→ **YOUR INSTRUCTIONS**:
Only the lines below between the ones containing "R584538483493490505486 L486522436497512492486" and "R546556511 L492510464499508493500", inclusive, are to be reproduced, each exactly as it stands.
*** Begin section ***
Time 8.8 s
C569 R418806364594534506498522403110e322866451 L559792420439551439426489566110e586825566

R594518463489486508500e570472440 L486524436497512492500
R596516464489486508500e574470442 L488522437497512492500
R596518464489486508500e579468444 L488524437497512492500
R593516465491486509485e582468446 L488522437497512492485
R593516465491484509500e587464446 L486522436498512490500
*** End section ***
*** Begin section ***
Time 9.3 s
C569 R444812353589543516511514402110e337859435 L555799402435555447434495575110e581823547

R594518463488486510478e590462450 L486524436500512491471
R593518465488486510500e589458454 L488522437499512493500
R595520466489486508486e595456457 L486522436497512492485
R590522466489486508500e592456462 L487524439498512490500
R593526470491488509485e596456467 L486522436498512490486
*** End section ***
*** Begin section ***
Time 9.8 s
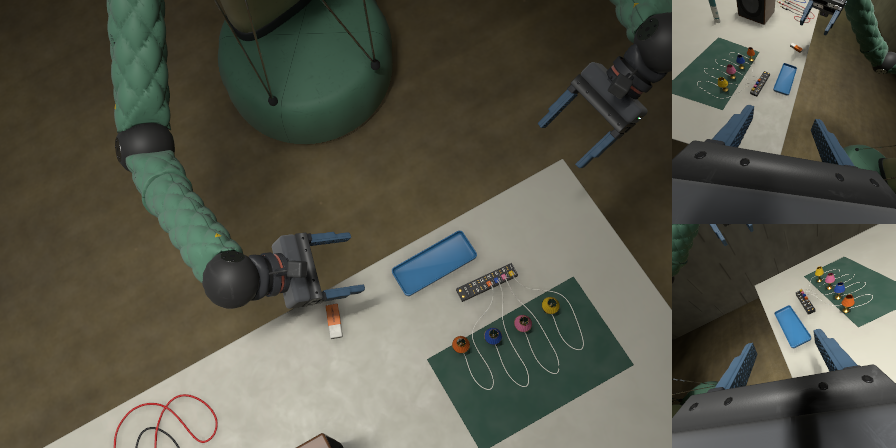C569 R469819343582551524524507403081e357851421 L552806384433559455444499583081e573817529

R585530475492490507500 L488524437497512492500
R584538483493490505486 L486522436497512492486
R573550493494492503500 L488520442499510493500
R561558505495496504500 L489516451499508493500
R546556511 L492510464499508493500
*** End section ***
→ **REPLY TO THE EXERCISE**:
R584538483493490505486 L486522436497512492486
R573550493494492503500 L488520442499510493500
R561558505495496504500 L489516451499508493500
R546556511 L492510464499508493500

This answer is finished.